Сегодня семнадцатое января. В небе разгорелось алое зарево, в его отблеске облака приобретают живые причудливые очертания. Над проволокой поднимается залитый багрянцем силуэт караульной вышки. Рядом проходят женщины, минуя мальчиков, толкающих тележки. Люди возвращаются с работы и хотят отдохнуть. Кто-то принес вчерашнюю газету, где немцы пишут, что хотя они и не ожидали русского наступления в это время года, но застигнуть себя врасплох не дадут. Правда, сорок дивизий Красной Армии стоят на Лысой Горе и, вероятно, столько же за Вислой…

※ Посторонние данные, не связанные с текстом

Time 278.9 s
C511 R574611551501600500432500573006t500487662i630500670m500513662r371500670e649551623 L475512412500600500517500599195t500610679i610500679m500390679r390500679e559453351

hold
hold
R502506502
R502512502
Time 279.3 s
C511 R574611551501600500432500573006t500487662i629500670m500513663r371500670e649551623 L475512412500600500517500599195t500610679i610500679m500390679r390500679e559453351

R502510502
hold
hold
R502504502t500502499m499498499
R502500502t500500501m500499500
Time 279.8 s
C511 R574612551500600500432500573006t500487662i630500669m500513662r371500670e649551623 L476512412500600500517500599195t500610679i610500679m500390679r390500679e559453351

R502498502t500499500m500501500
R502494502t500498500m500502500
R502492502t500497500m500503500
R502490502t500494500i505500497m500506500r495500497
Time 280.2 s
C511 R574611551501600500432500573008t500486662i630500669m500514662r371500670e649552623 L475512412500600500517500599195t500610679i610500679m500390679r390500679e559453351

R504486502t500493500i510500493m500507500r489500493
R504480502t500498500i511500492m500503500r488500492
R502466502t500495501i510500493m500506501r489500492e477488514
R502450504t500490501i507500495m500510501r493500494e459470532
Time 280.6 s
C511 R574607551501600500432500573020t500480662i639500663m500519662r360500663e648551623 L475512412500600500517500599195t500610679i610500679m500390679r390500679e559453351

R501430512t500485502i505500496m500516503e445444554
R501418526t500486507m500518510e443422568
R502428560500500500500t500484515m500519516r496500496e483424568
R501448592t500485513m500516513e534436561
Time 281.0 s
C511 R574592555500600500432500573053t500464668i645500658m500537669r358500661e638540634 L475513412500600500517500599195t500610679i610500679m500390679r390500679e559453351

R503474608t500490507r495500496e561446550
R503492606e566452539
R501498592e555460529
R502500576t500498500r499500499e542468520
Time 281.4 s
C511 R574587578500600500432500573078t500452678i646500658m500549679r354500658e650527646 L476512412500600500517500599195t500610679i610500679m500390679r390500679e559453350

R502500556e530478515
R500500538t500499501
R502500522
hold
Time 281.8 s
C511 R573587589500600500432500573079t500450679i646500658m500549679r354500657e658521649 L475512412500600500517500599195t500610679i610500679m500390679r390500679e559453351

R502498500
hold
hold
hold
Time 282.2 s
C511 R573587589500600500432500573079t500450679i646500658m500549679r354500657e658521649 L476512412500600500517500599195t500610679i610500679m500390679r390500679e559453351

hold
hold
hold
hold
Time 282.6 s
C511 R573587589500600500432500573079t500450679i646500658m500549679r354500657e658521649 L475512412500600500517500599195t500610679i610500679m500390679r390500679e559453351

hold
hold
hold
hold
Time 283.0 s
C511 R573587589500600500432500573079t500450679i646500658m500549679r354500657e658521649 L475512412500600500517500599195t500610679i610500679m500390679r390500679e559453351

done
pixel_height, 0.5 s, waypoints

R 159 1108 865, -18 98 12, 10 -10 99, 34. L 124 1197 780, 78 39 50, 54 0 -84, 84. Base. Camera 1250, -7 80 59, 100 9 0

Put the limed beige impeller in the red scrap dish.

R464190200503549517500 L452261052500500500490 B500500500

О, еловые леса! О, леса, долгие годы впитывающие кровь! Заключенный, укладываясь спать, видит зелень ваших крон, слышит ваш шум над головой, не предполагая, что завтра в эту пору он будет уже далеко от Освенцима. Сегодня в последний раз считает он дни своего рабства.
– Еще триста сорок восемь.
В глубине барака на низкой печи сидит горянка из Щавницы, Захвеиха, которая приехала в Освенцим весной 1942 года с седьмой тысячей женщин. (Число зарегистрированных в лагере женщин уже достигло ста тридцати тысяч.) Перед Захвеихой лежат карты. Свечной огарок освещает ее рослую фигуру и скорбное лицо матери, потерявшей всех сыновей на войне. Она поднимает над картами свою натруженную, всю в ссадинах, обернутую грязной тряпицей руку, глаза ее пытаются проникнуть в тайну завтрашнего дня. Захвеиху окружает группа женщин:
– Скажи, что будет с нами через месяц, если только останемся живы?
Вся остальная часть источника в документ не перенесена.